Glass’ unwillingness to sully the film with cheap novelty, instead ingraining its twisting gnarled roots in a religious sub-text, makes for a visually exquisite embrace of eroticised religion and a near-ideal eighty-minute horror classic.
3. Uncut Gems
“The latest offering from the brothers Josh and Benny Safdie, unequivocally proves that every now and then, a diamond can be plucked from even the murkiest of depths. [Adam Sandler] gives a career-defining performance as Howard Ratner, a jeweller in Manhattan’s Diamond District with a severe gambling addiction, who is closing in on the deal of a lifetime while his adversaries simultaneously close in around him.
What unfolds is a rapid affair that is at once chaotic and thoroughly gripping, with the audience unable to look away from the screen for a second.”
“A full-throated, strange tale. [Robert] Eggers locates his two characters Ephraim Winslow (Robert Pattinson) and Thomas Wake (Willem Dafoe) in a lighthouse off the Maine coast, a century and more ago. The film tells of their four weeks together in this remote, inhospitable place. It is fair to say, things do not go smoothly.
Mark Korven’s relentless, menacing music complements the enervating diegetic sounds of Winslow’s ceaseless physical labour. Jarin Blaschke’s cinematography adds crazy Expressionist angles and extreme close-ups. The filmmakers hurl us far into Winslow’s tormented mind amidst the heedless rants of the deranged Wake. Just like their dilapidated, blasted accommodation, the two groan, shake, and howl, as they fall apart. ”
“It’s difficult to say too much about Parasite without spoiling an experience that will only be heightened by the coldest of viewings. Safe to say, Bong [Joon-ho] pulls every string with the most dextrous skill and subversive eye.

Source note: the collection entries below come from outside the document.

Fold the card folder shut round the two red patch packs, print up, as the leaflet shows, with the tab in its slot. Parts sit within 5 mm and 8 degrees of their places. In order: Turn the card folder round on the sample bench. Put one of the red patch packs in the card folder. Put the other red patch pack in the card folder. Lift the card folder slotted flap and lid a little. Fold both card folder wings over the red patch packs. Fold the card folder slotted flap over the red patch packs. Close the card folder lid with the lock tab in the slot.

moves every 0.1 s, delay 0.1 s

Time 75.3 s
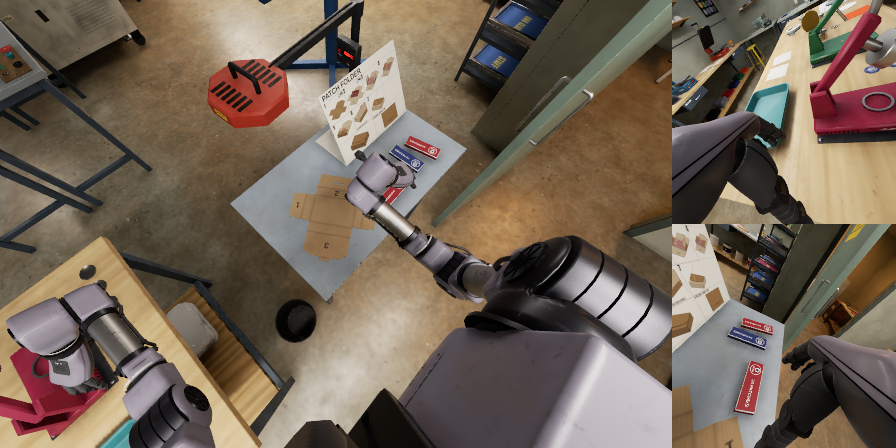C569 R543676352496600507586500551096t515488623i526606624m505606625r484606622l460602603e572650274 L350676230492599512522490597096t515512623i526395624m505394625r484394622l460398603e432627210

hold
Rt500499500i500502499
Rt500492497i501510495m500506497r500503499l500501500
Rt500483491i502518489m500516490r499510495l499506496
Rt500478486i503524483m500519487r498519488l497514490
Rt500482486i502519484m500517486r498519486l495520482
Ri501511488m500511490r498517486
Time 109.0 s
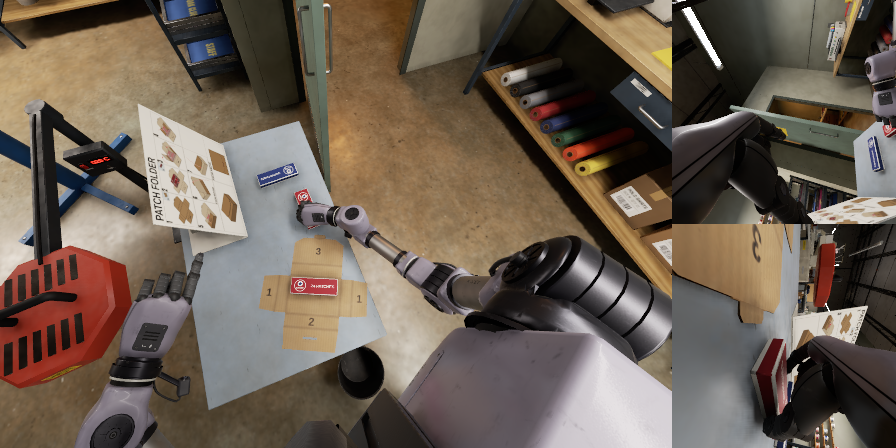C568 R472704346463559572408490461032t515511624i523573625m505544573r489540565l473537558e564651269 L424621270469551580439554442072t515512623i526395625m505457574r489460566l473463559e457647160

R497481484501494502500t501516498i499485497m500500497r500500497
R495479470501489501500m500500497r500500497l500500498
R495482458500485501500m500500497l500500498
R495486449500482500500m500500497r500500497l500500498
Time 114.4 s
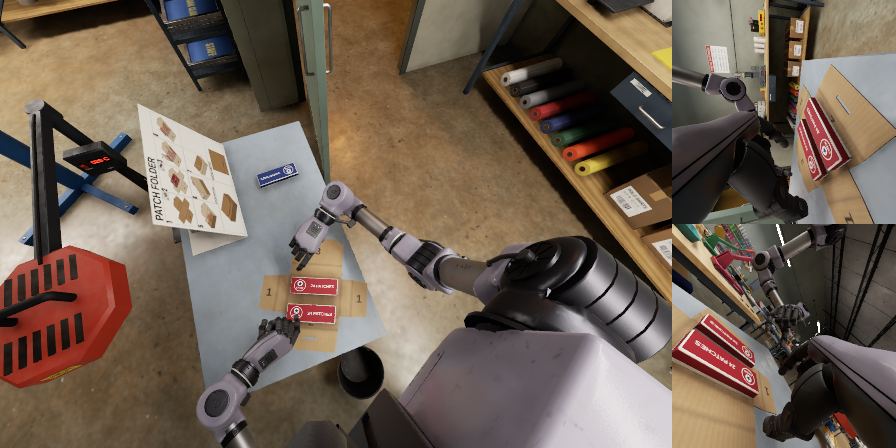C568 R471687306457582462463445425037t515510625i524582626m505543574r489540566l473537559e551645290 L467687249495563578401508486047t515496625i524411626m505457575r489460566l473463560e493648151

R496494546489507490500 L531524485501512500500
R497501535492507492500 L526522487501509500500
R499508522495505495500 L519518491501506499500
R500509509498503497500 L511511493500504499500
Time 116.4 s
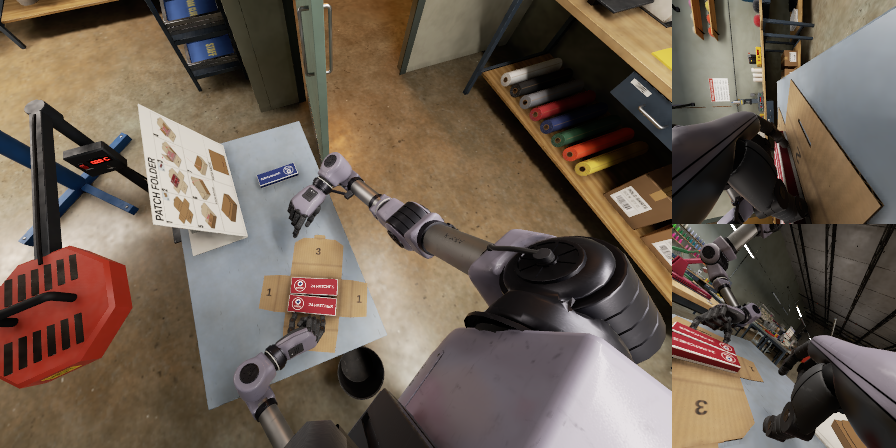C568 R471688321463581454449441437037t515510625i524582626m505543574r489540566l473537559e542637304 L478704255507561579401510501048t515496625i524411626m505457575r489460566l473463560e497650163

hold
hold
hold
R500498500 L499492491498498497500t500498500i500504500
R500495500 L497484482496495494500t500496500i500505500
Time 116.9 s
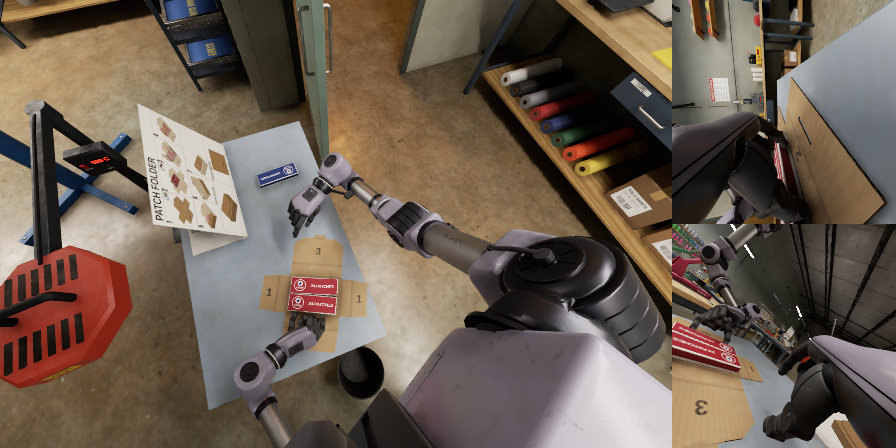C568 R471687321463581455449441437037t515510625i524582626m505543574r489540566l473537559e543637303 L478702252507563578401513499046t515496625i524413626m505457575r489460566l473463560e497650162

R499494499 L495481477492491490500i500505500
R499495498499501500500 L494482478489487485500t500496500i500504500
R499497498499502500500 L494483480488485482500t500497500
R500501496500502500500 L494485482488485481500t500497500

Like [other] recent films dealing with the collision between society’s haves and have-nots, Parasite is thought-provoking, but has its sights firmly set primarily on being entertaining. And it is. Phenomenally so. In its ambiguity, and its playfully cruel delight in wrong-footing the viewer it’s in a class of its own. There are elements of farce, drama, and Shakespearean tragedy all thrown in. That it works at all is unlikely. That it glides along with the ease and velocity of a champion speed skater is staggering.”